Le maire PS avait alors salué les «qualités et le combat du dalaï-lama pour le dialogue entre les hommes et pour la paix». Et rappelé que ce diplôme n’était «ni une ingérence dans les affaires politiques chinoises ni le moyen pour prôner l’indépendance du Tibet» : «Je n’engage pas la France, mais Paris.» Avant de préciser qu’il n’avait reçu «aucune pression de l’Elysée et du Quai d’Orsay». Quelques mois plus tôt, en décembre 2008, Nicolas Sarkozy avait plongé dans le chaudron sino-tibétain en recevant des mains du leader bouddhiste une écharpe blanche lors d’une rencontre discrète à Gdansk en Pologne. Avant de donner des gages à Pékin, ulcéré par la rencontre.

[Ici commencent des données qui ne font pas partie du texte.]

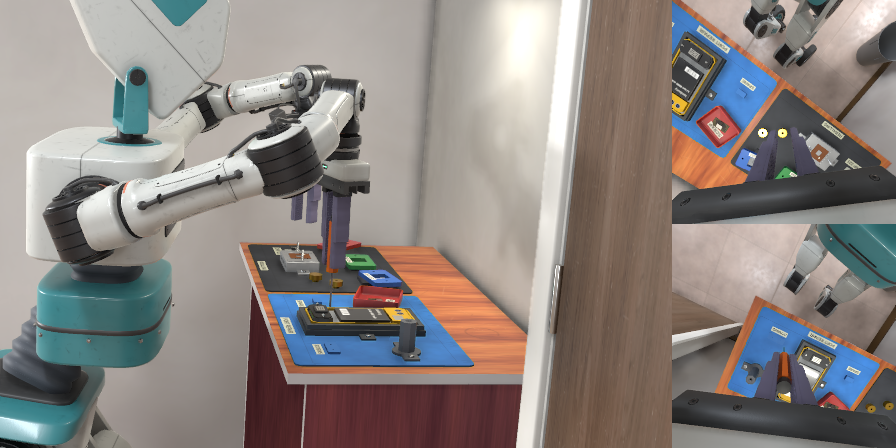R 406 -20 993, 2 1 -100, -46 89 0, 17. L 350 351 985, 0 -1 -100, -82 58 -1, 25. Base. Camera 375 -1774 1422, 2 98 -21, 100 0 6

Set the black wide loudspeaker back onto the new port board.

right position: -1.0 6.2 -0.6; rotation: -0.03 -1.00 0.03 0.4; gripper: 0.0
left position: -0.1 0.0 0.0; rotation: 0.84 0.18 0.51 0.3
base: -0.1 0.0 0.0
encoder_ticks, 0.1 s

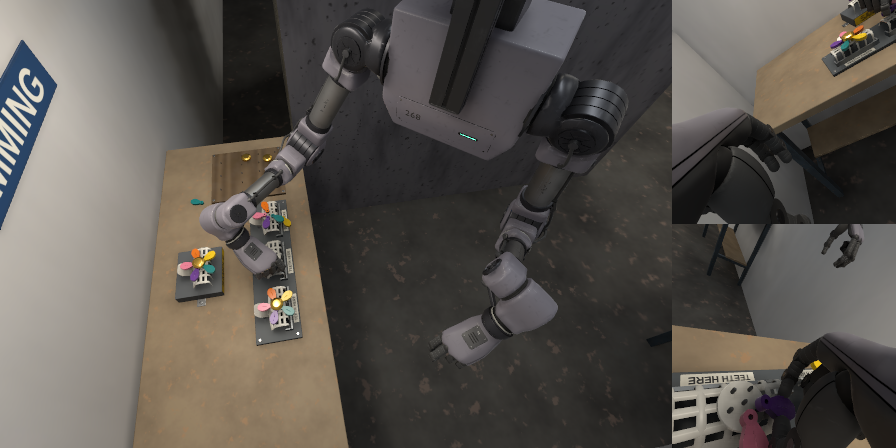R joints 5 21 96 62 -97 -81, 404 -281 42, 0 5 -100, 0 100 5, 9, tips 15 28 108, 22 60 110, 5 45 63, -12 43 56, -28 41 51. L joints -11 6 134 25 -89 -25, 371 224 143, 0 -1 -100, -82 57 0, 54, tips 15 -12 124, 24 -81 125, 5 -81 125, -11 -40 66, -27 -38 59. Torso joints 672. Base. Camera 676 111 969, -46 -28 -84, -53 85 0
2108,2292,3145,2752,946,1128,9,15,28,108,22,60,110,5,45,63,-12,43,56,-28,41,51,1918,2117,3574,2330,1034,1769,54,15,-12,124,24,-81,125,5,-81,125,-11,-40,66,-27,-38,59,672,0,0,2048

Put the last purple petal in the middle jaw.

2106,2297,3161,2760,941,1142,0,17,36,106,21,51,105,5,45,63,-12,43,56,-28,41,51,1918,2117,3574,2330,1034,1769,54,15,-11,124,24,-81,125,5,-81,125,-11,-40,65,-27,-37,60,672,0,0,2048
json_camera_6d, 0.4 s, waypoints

Paris va-t-il à nouveau «s’engager» pour le dalaï-lama et le Tibet, comme l’avait fait Bertrand Delanoë ? Les autorités vont devoir arbitrer rapidement, d’autant que se profile une visite d’un représentant tibétain en France : Penpa Tsering, président du gouvernement tibétain en exil, sera en visite du 16 au 18 mai. Franchira-t-il le seuil de la mairie de Paris ? Rien n’est moins sûr. Sinon, il pourra toujours essayer de se faire inviter à la visioconférence du dalaï-lama. A condition de trouver une date, un lieu et un peu de courage politique.